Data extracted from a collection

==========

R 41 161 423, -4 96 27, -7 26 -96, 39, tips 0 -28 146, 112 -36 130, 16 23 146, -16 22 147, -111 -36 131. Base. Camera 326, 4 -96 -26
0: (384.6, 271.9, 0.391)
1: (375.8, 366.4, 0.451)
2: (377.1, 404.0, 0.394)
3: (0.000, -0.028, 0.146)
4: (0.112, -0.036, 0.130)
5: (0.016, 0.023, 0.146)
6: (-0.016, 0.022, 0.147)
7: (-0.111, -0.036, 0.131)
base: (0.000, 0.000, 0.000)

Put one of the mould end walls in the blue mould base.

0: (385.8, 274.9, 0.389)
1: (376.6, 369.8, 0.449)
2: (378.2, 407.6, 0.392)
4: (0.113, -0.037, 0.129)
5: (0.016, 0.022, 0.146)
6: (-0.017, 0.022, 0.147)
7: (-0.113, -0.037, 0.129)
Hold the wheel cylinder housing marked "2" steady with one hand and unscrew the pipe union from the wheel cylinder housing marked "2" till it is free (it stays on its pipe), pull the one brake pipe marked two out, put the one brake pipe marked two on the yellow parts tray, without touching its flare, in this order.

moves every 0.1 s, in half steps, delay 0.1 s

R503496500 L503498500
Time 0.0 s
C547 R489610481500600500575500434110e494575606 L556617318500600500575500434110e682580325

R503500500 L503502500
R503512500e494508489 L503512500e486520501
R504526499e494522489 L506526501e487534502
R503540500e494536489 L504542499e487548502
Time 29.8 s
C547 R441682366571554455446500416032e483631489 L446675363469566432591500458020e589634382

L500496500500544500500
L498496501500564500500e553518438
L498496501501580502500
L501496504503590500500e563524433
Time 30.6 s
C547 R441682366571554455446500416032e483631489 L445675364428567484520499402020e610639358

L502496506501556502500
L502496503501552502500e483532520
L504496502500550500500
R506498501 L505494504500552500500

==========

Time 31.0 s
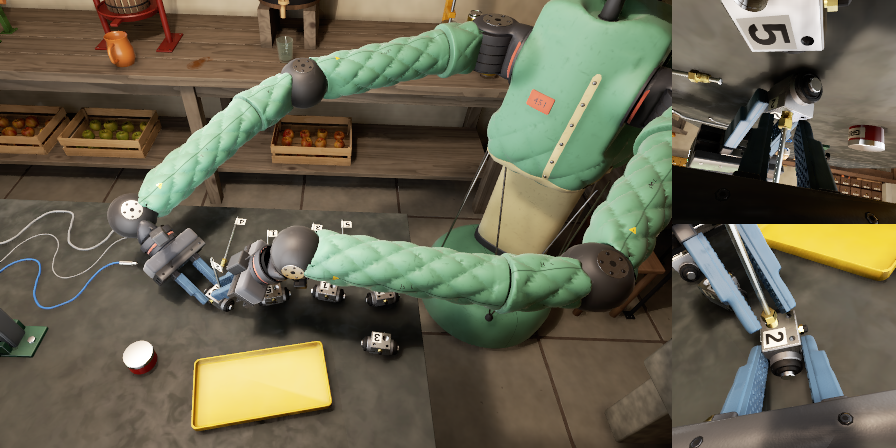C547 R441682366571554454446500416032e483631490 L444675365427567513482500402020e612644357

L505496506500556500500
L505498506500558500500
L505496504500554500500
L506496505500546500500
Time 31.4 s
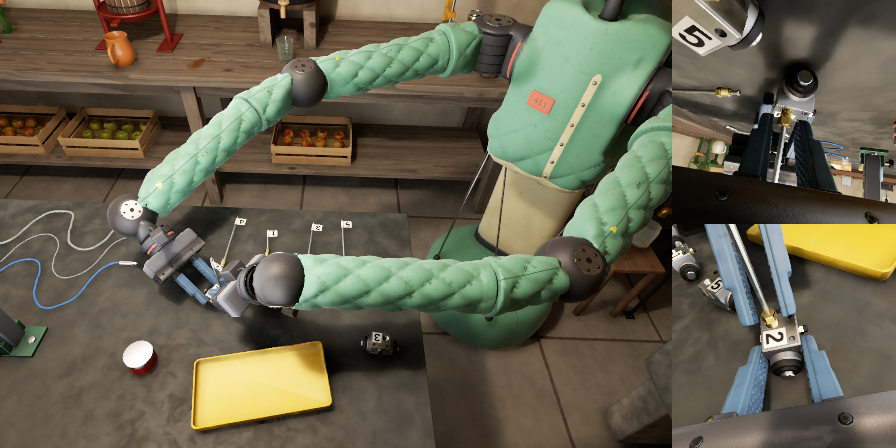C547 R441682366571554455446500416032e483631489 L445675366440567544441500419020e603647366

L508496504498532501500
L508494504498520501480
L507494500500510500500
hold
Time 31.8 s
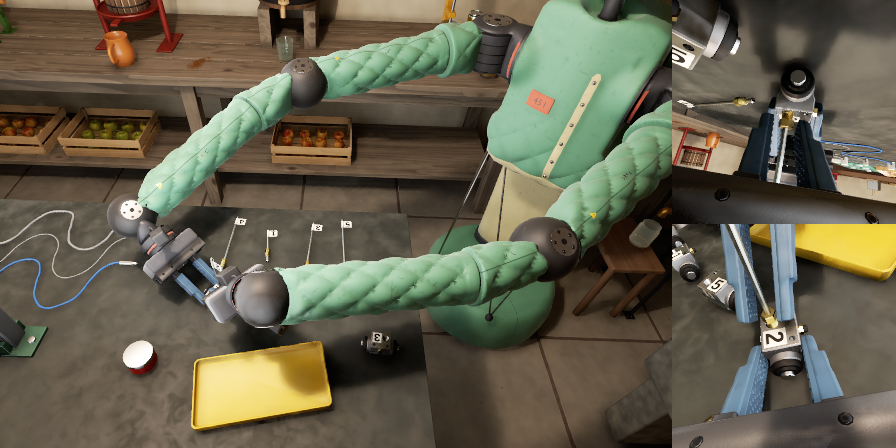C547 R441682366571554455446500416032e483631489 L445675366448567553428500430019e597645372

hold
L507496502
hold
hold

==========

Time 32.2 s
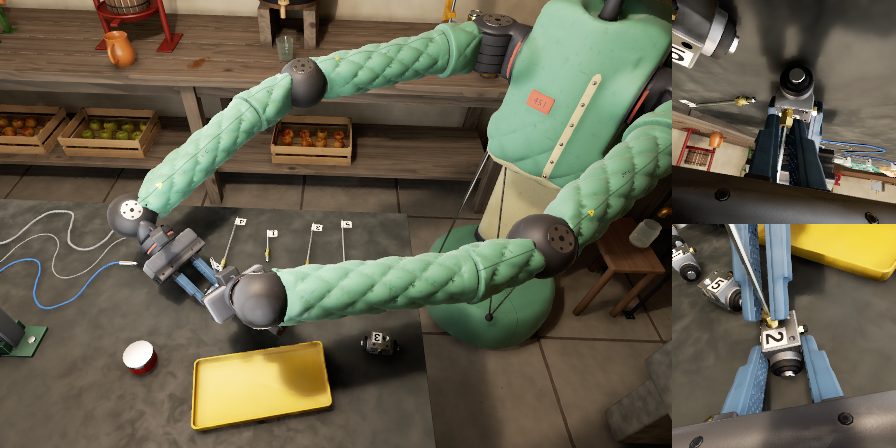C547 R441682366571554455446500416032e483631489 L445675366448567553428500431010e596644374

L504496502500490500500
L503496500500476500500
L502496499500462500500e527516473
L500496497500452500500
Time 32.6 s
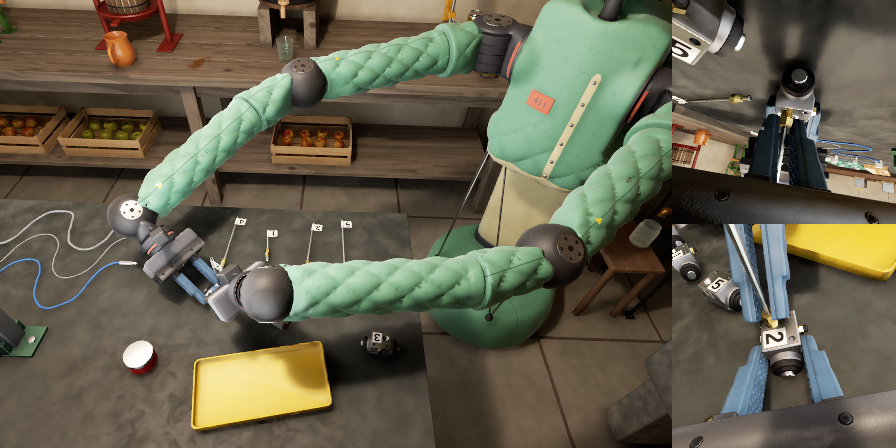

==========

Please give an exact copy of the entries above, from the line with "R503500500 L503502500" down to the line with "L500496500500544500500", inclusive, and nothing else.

R503500500 L503502500
R503512500e494508489 L503512500e486520501
R504526499e494522489 L506526501e487534502
R503540500e494536489 L504542499e487548502
Time 29.8 s
C547 R441682366571554455446500416032e483631489 L446675363469566432591500458020e589634382

L500496500500544500500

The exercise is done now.